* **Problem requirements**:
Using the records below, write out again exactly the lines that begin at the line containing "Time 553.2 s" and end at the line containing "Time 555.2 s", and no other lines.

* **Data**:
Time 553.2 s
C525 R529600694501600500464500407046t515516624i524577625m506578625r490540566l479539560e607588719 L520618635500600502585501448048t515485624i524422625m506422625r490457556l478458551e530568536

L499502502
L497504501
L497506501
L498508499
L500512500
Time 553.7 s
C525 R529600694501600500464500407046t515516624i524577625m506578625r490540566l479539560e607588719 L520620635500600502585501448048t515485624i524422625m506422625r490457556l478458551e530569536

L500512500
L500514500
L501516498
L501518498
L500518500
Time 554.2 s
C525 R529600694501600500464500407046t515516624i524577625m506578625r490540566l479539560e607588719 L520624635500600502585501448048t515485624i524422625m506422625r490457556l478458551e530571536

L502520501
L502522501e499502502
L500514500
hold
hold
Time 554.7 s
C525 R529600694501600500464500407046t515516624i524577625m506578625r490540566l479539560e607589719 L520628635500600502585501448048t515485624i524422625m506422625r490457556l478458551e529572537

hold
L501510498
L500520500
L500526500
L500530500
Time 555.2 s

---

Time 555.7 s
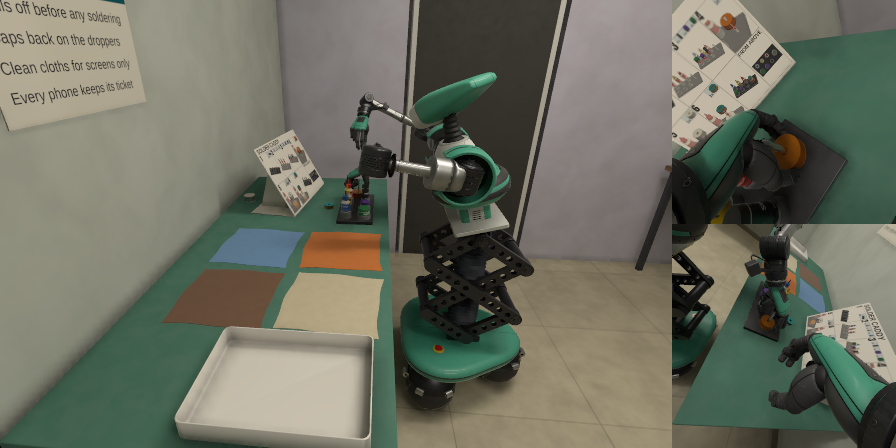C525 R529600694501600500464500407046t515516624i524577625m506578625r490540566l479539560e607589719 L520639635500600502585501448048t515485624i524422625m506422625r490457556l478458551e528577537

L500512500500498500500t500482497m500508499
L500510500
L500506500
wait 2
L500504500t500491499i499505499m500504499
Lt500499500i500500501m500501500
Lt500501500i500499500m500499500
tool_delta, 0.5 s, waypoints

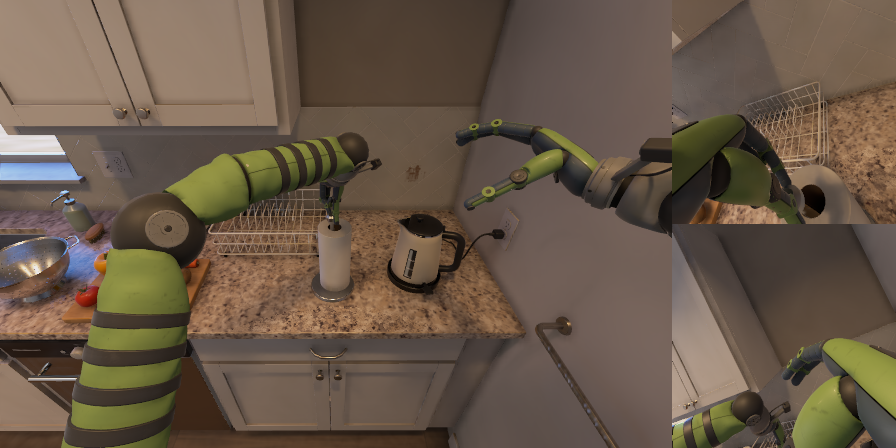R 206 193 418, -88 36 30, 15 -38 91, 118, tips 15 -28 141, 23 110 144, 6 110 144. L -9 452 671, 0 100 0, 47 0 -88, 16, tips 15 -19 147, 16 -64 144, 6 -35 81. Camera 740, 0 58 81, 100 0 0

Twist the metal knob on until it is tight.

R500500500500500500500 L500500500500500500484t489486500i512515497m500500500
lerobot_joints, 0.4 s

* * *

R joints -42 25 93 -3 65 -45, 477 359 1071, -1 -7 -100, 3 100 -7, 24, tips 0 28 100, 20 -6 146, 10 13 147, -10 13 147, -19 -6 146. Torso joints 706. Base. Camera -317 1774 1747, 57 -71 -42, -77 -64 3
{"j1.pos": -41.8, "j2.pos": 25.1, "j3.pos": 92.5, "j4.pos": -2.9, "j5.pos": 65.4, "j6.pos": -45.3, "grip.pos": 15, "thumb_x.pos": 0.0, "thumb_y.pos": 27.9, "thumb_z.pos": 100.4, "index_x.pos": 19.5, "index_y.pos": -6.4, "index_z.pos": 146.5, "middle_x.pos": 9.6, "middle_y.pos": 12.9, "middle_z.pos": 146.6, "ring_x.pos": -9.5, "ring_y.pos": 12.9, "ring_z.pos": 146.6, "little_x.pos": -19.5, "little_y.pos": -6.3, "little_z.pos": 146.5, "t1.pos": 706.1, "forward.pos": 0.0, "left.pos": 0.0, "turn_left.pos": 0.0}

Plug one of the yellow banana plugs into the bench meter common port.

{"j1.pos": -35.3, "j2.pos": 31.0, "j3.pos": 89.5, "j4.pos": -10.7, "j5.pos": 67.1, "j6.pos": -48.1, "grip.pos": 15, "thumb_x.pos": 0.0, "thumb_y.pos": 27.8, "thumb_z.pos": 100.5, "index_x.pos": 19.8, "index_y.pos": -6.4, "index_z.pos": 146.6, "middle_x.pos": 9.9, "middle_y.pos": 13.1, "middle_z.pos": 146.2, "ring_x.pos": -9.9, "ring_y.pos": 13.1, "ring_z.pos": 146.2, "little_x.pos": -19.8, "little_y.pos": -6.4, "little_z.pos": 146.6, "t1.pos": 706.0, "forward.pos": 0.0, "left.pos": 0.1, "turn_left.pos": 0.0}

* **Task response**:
Time 553.2 s
C525 R529600694501600500464500407046t515516624i524577625m506578625r490540566l479539560e607588719 L520618635500600502585501448048t515485624i524422625m506422625r490457556l478458551e530568536

L499502502
L497504501
L497506501
L498508499
L500512500
Time 553.7 s
C525 R529600694501600500464500407046t515516624i524577625m506578625r490540566l479539560e607588719 L520620635500600502585501448048t515485624i524422625m506422625r490457556l478458551e530569536

L500512500
L500514500
L501516498
L501518498
L500518500
Time 554.2 s
C525 R529600694501600500464500407046t515516624i524577625m506578625r490540566l479539560e607588719 L520624635500600502585501448048t515485624i524422625m506422625r490457556l478458551e530571536

L502520501
L502522501e499502502
L500514500
hold
hold
Time 554.7 s
C525 R529600694501600500464500407046t515516624i524577625m506578625r490540566l479539560e607589719 L520628635500600502585501448048t515485624i524422625m506422625r490457556l478458551e529572537

hold
L501510498
L500520500
L500526500
L500530500
Time 555.2 s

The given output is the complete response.